Can tweets help data scientists beat the market?¶

Predicting a stock price is a problem that is notoriously difficult to solve.¶

There are many factors that make this difficult, but some include: time, market sentiment, future cashflows or growth in earning. Im sure there are various metrics that can all get you closer to finding out a value to give a fair price.

But if it were easy to figure out we would all be rich, and we cant all be rich right........? or can we?

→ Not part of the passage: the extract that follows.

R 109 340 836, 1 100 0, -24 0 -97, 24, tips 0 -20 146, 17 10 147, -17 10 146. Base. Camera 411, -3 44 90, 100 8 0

The scope of the project is, Can we use Tweets to determain wether the price of a stock will go up or down tomorrow?¶

In doing reasearch I found that there is a way to accurately determain sentiment from tweets. This will be helpful as you can add up all of the sentiment scores for a day and see if the price goes up or down that day maybe! https://towardsdatascience.com/can-we-beat-the-stock-market-using-twitter-ef8465fd12e2

The data set below contains tweets that mention the following stocks from 2015 - 2020: apple , Google Inc , Google Inc , Amazon.com , Tesla Inc and Microsoft

In [ ]:
 
In [24]:
import pandas as pd

df_main = pd.read_csv("/Users/Emre/Desktop/DS2501/Tweet.csv")
In [25]:
df_company = pd.read_csv("/Users/Emre/Desktop/DS2501/Company_Tweet.csv")

Lots of Data¶

over 3 million tweets¶

Description: Tweet_id (int): unique idenitfier for a tweet to match ticker with tweet|ticker_symbol(str): ticker symbol of company

In [29]:
df_company.head()
Out[29]:
tweet_id ticker_symbol
0 550803612197457920 AAPL
1 550803610825928706 AAPL
2 550803225113157632 AAPL
3 550802957370159104 AAPL
4 550802855129382912 AAPL
In [28]:
df_company.shape
Out[28]:
(4336445, 2)

Description: Tweet_id (int): unique idenitfier for a tweet to match ticker with tweet | writter : "tweeter" | post_date (int): in epoch | body : text of tweet | comment_num: number of comments | retweet_num : number of retweets | like_num : number of likes

In [15]:
df_main.head()
Out[15]:
tweet_id writer post_date body comment_num retweet_num like_num
0 550441509175443456 VisualStockRSRC 1420070457 lx21 made $10,008 on $AAPL -Check it out! htt... 0 0 1
1 550441672312512512 KeralaGuy77 1420070496 Insanity of today weirdo massive selling. $aap... 0 0 0
2 550441732014223360 DozenStocks 1420070510 S&P100 #Stocks Performance $HD $LOW $SBUX $TGT... 0 0 0
3 550442977802207232 ShowDreamCar 1420070807 $GM $TSLA: Volkswagen Pushes 2014 Record Recal... 0 0 1
4 550443807834402816 i_Know_First 1420071005 Swing Trading: Up To 8.91% Return In 14 Days h... 0 0 1
In [30]:
df_main.shape
Out[30]:
(3717964, 7)

Write one or two sentences about how the data will be used to solve the problem. First there will have to be some data set manipulation. we will need to get the price for all of the tweets.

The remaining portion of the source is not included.